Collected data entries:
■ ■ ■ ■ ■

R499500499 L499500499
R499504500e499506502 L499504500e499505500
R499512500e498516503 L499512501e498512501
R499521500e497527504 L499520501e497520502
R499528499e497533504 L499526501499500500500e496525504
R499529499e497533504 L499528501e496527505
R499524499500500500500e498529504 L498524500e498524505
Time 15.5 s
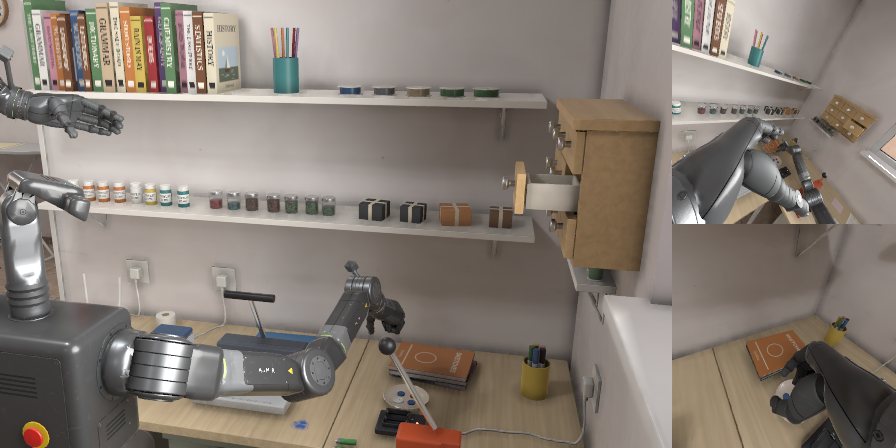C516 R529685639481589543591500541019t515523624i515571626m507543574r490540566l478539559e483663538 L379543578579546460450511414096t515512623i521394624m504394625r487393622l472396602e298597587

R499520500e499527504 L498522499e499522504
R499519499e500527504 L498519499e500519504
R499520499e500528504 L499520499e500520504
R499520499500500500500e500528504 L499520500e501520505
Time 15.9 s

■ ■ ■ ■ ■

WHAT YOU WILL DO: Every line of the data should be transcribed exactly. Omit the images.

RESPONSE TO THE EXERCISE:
R499500499 L499500499
R499504500e499506502 L499504500e499505500
R499512500e498516503 L499512501e498512501
R499521500e497527504 L499520501e497520502
R499528499e497533504 L499526501499500500500e496525504
R499529499e497533504 L499528501e496527505
R499524499500500500500e498529504 L498524500e498524505
Time 15.5 s
C516 R529685639481589543591500541019t515523624i515571626m507543574r490540566l478539559e483663538 L379543578579546460450511414096t515512623i521394624m504394625r487393622l472396602e298597587

R499520500e499527504 L498522499e499522504
R499519499e500527504 L498519499e500519504
R499520499e500528504 L499520499e500520504
R499520499500500500500e500528504 L499520500e501520505
Time 15.9 s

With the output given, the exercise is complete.